Charles E. Collett

Personal information
- Born: March 19, 1903 San Francisco, United States
- Died: May 3, 1968 (aged 65) San Francisco, United States

Sport
- Sport: Water polo

= Charles E. Collett =

American water polo player and lawyer

Charles E. Collett (1903–1968) was an American water polo player and lawyer.

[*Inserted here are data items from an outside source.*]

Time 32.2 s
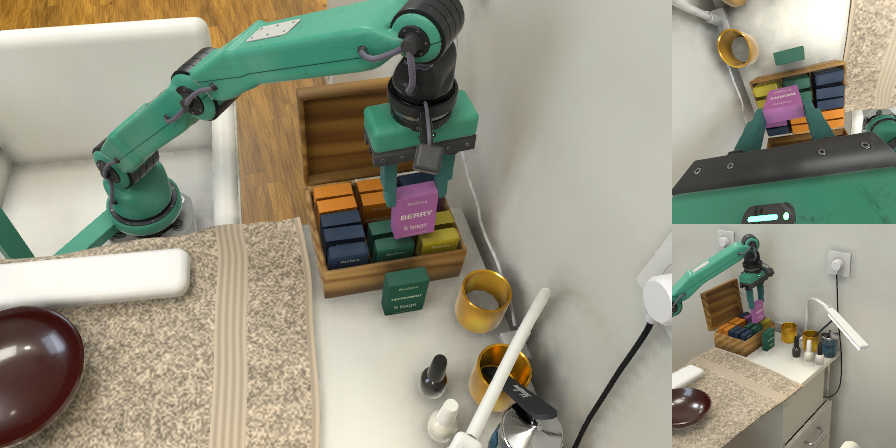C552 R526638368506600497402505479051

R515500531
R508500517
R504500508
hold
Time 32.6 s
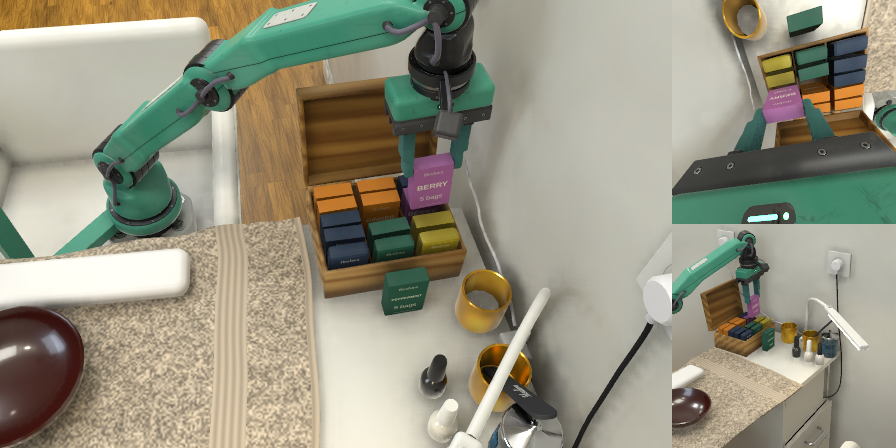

Born in San Francisco, he became a member of the Olympic Club at the age of 12. Besides becoming an avid swimmer, his childhood included ferryboat rides to Marin and runs out to Stinson Beach along the Dipsea Trail. A musician, he played the alto saxophone and piano. He attended Polytechnic High School in San Francisco and then went on to Stanford where he received his BA degree. He was a member of the Delta Tau Delta fraternity there and captained the Stanford water polo team. He was selected for the US Olympics 1924 water polo team and came back with a bronze award for their performance. In 1982, he was inducted into the USA Water Polo Hall of Fame.

Upon graduating from Stanford, Mr. Collett attended Hastings Law School in San Francisco where he obtained his law degree. A member of the Bohemian Club, he pursued his interests in music and acting with the Club, participating in numerous performances at the Grove. He also performed in many venues around the Bay Area most notably the Mountain Theater on Mount Tamalpais. Mr. Collett enlisted in the US Navy during World War II and served as a lieutenant in the Pacific Campaign. He was on the ill-fated St. Lo escort carrier in the Battle of Leyte Gulf during which his ship was attacked and sunk by a Kamikaze fighter plane. He not only survived the subsequent ordeal but helped keep two injured men afloat and received the Bronze Star for his effort.

Mr. Collett served as the assistant US Attorney for the Ninth Circuit Court of Appeals. He fathered four children.